Intel produced the first microprocessor (a major leap in its own right), and gained traction in the marketplace with the 8008 and increasingly the 8080. Their meteoric rise, of course, is attributable to the 8086/8088, which IBM picked because it was, of the processors available at the time, (A) cheapest, (B) could address more than 64kB of memory (a necessity of the era), (C) had a large suite of peripheral chips (simplifying the design and making it cheaper), and (D) required minimal external glue.Rusky wrote:Those challenges have been faced by every company to break into the CPU market, including Intel (vs IBM), AMD (with AMD64), and all the ARM manufacturers. Look at the companies that license and manufacture their own ARM CPUs. They have essentially the same problem (minus creating the architecture) and are doing very well for themselves, even threatening Intel in some areas. It's definitely a possibility.
AMD started as a second source of Intel; they never had to break into the market to anywhere near the same extent. Consider that, if you sell a compatible microprocessor to an existing market-dominant party, then it is only the capabilities of your hardware, your cost, your marketing and any contracts your competitors may have taken out which restrain you. AMD64 was a simple offering of what everybody wanted (x86 compatible 64-bit CPUs) while Intel was caught with their pants down (they believed their own IA64 kool-aid, while anybody with in-depth knowledge of CPU design should have seen the disaster of a design that was a mile away)

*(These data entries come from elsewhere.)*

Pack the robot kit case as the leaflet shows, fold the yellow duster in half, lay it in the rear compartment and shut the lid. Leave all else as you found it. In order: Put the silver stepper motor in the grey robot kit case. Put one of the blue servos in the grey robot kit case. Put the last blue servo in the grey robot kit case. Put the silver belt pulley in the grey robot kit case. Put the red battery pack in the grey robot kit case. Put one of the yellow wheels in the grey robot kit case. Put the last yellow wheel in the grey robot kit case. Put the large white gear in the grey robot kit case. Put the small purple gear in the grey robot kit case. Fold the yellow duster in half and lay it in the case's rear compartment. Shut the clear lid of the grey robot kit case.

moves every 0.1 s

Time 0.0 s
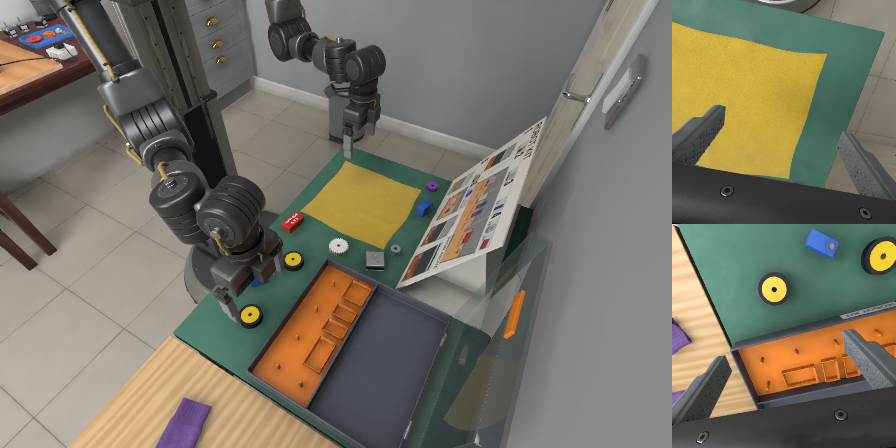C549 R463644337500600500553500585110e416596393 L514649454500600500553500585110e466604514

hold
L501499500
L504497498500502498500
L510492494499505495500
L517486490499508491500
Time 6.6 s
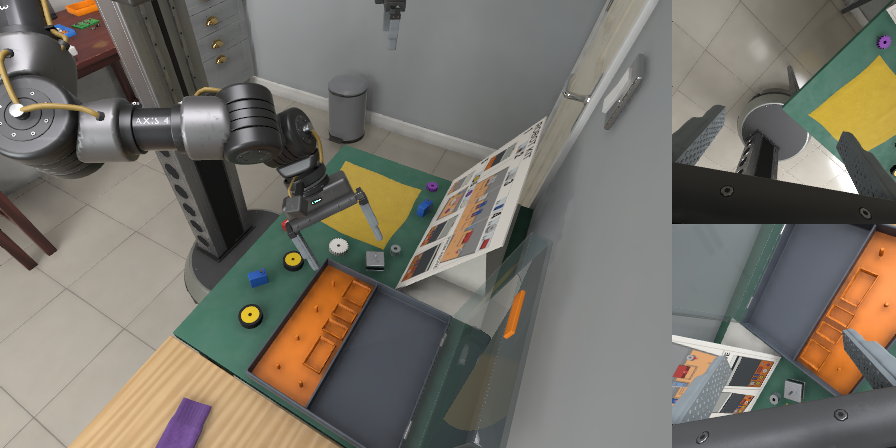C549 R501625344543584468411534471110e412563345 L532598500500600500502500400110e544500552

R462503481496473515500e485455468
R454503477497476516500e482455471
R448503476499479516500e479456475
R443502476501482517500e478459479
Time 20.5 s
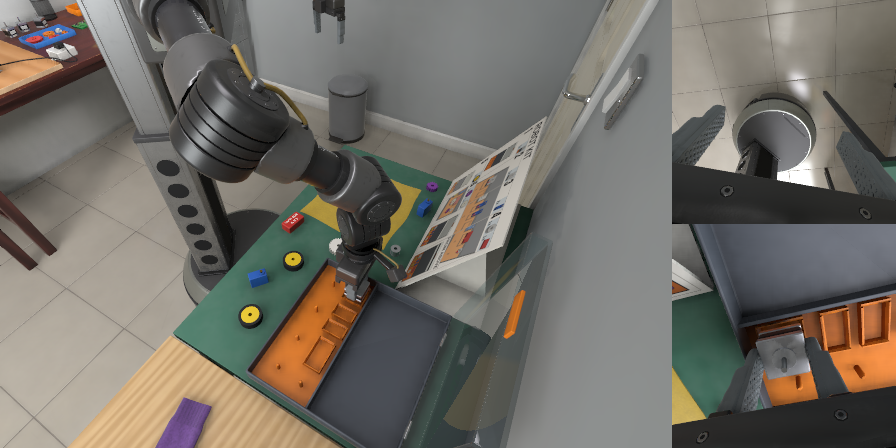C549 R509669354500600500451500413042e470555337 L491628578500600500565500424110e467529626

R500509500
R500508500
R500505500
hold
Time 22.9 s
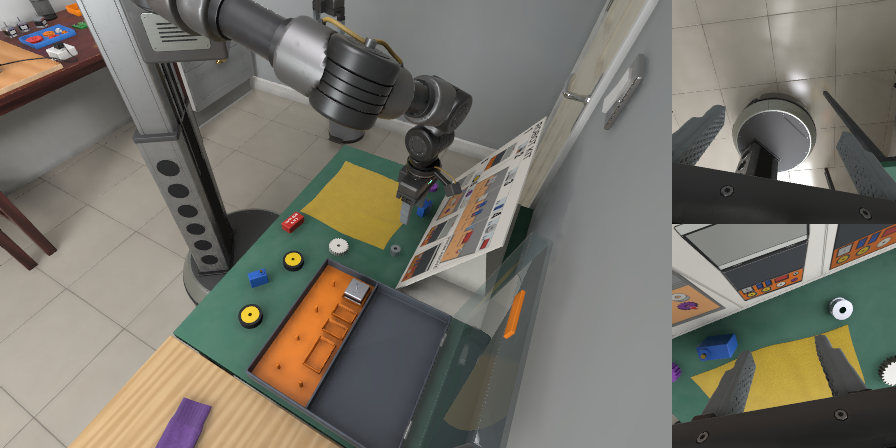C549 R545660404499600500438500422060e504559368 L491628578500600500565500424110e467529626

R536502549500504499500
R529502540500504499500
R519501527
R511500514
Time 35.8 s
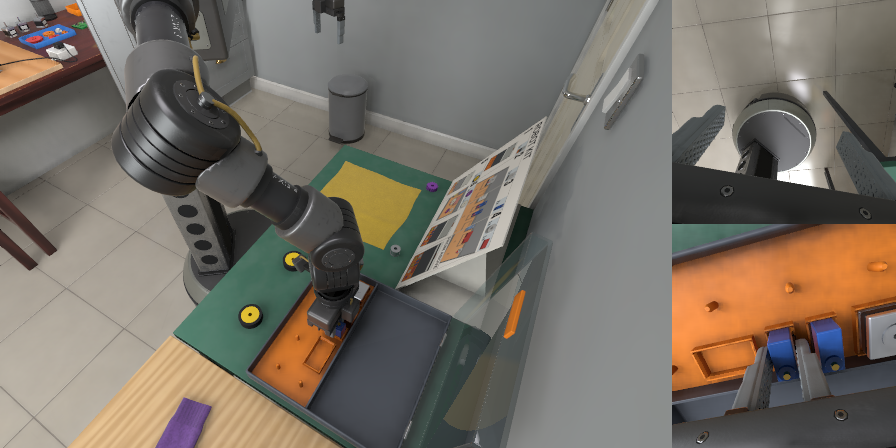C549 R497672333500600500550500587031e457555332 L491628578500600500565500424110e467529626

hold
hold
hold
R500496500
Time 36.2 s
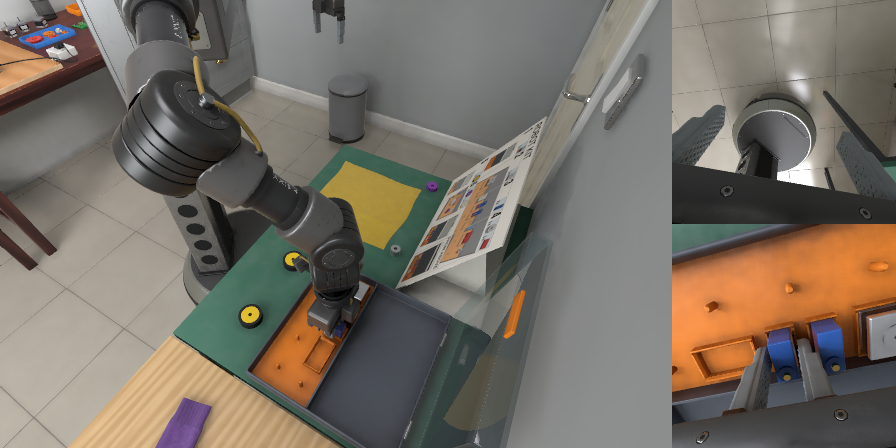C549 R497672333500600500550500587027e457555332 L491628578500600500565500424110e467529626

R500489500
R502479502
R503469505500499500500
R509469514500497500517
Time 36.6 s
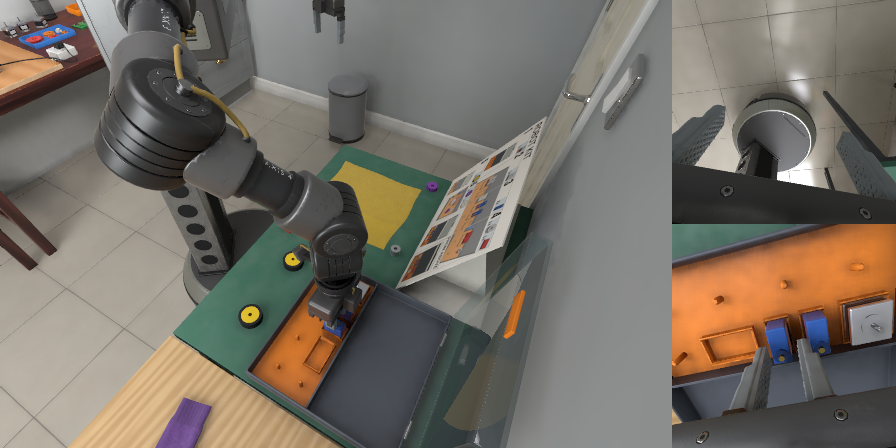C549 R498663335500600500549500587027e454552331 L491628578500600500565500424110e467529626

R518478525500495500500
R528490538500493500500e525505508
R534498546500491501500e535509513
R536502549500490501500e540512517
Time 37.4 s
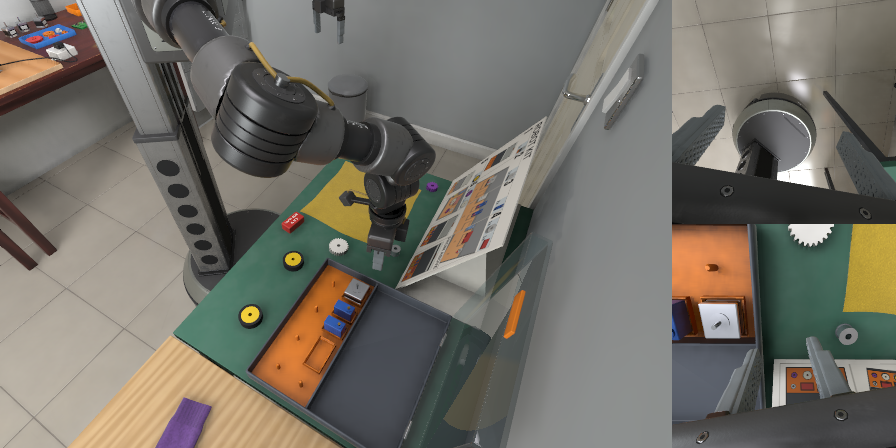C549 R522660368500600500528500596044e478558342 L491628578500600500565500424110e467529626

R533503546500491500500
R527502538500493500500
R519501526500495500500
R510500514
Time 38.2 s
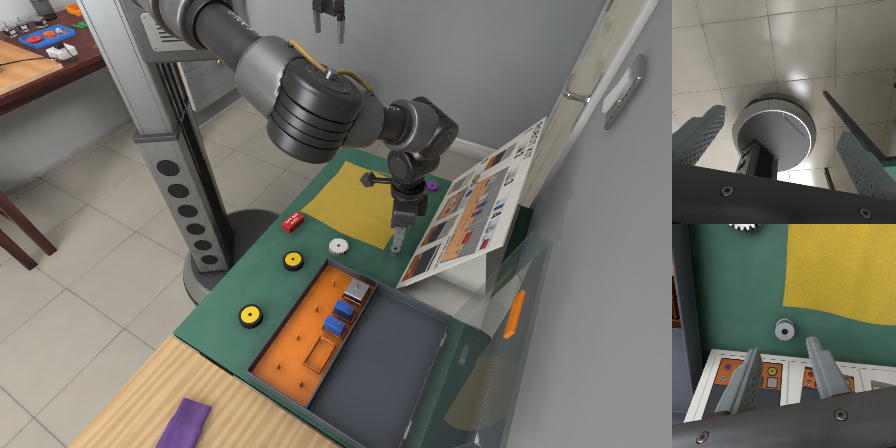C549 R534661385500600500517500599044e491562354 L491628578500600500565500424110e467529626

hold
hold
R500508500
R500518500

ARM, of course, was purpose built by Acorn for their RISC PCs; it kind of fumbled along in that space for a while. When developing the Netwon, Apple went hunting for a low power, low interrupt latency, high performance processor. ARM was closest to their requirements, so they worked with Acorn to spin off the ARM division as Advanced RISC Machines, where they co developed the ARM610, which was used in the Newton. ARM cores were low power, small, and available for licensing; they were the right core at the right time, and therefore started getting designed into everything from PDAs to fridges.

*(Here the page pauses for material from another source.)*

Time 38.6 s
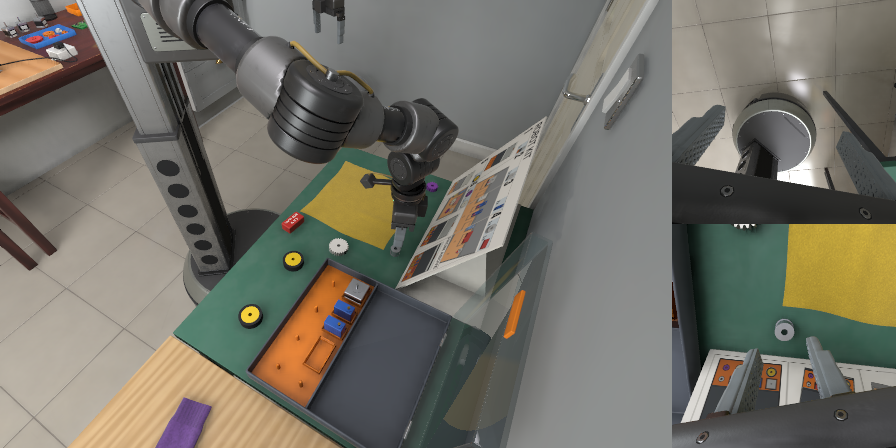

Note that, in both the cases of Intel and ARM, they were architectures with cores available in the right place at the right time. Or, they happened to find their niche before anybody else did. This is a market where inertia is not to be underestimated.

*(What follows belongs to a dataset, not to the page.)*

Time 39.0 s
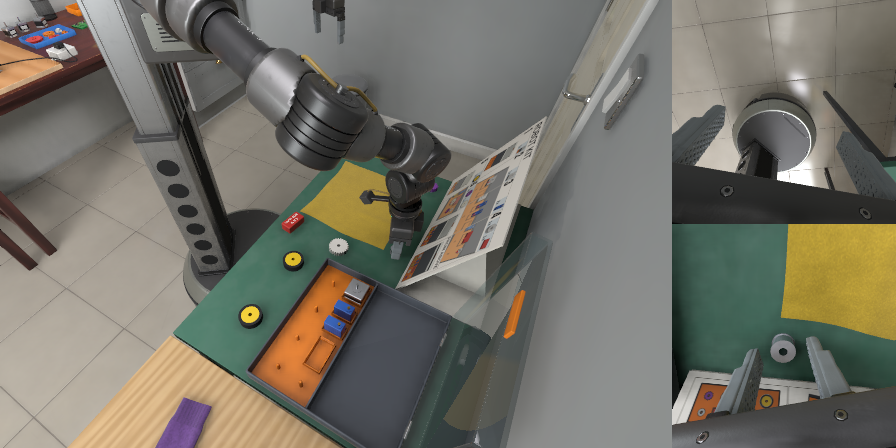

The Mill will always suffer the intrinsic disadvantage that it will never be able to match Intel's fabs, nor volumes. Unless they have managed to secure very significant investments, they will not be able to afford leading edge process nodes. This will limit clock speeds, power efficiency, and therefore performance. They will be paying higher prices per CPU, because their CPUs will cover a higher silicon area and will be produced in lower volumes, plus the need to recoup high setup costs. Additionally, larger silicon areas mean lower yields.Rusky wrote:The Mill has a cheaper and faster design, which will significantly lower the cost. They estimate a 10x performance/power increase over traditional OoO superscalar designs for good, well-analyzed reasons- even early on it has a good chance of matching Intel's power/performance, if not beating it, for the markets they target. That is their business model, after all.
Some of the benefits will be available while running 'legacy software', but not all. Unmodified apps will be unable to exploit portals, for exampleRusky wrote:The software really isn't a problem either. The Mill is designed to run regular old off-the-shelf C code, including Unix kernels, so most applications will see the benefits immediately on recompile (using LLVM as the backend, so even that won't take much/any effort). While a Linux port may not take full advantage of the design, it will still benefit from it, with no real performance penalties.
I wish them luck; they have good people. I think their architecture design commits some sins (there are already something like 4 sub variants of it, for example; all upwards compatible, but of course you need to recompile your code for each variant for best performance. They are nearly committing the VLIW sin). Their best bet is to enter the supercomputer space, I think; but I'm not sure they can muster the resources to do that.Rusky wrote:Your expected scenario is still possible, but I don't expect it. I expect it to break into some niche (server farms might be easier?) and grow from there. And like I said before, if their patents get sold off, many aspects of the design could show up in a next-gen Intel or ARM or something. Some of us will likely see at least some aspects of it.
A lot of their performance comes from the Belt. This is very clever, but hard to implement into existing processors. In other words, I would not expect it to transition to other hardware. Some of their other functionality might. Things like portals are cool, but probably difficult to transfer. Additionally, much existing software is engineered around the expense of system calls; in other words, "legacy software" is written to avoid system calls, which means system calls are not generally a major optimization target for processor designers.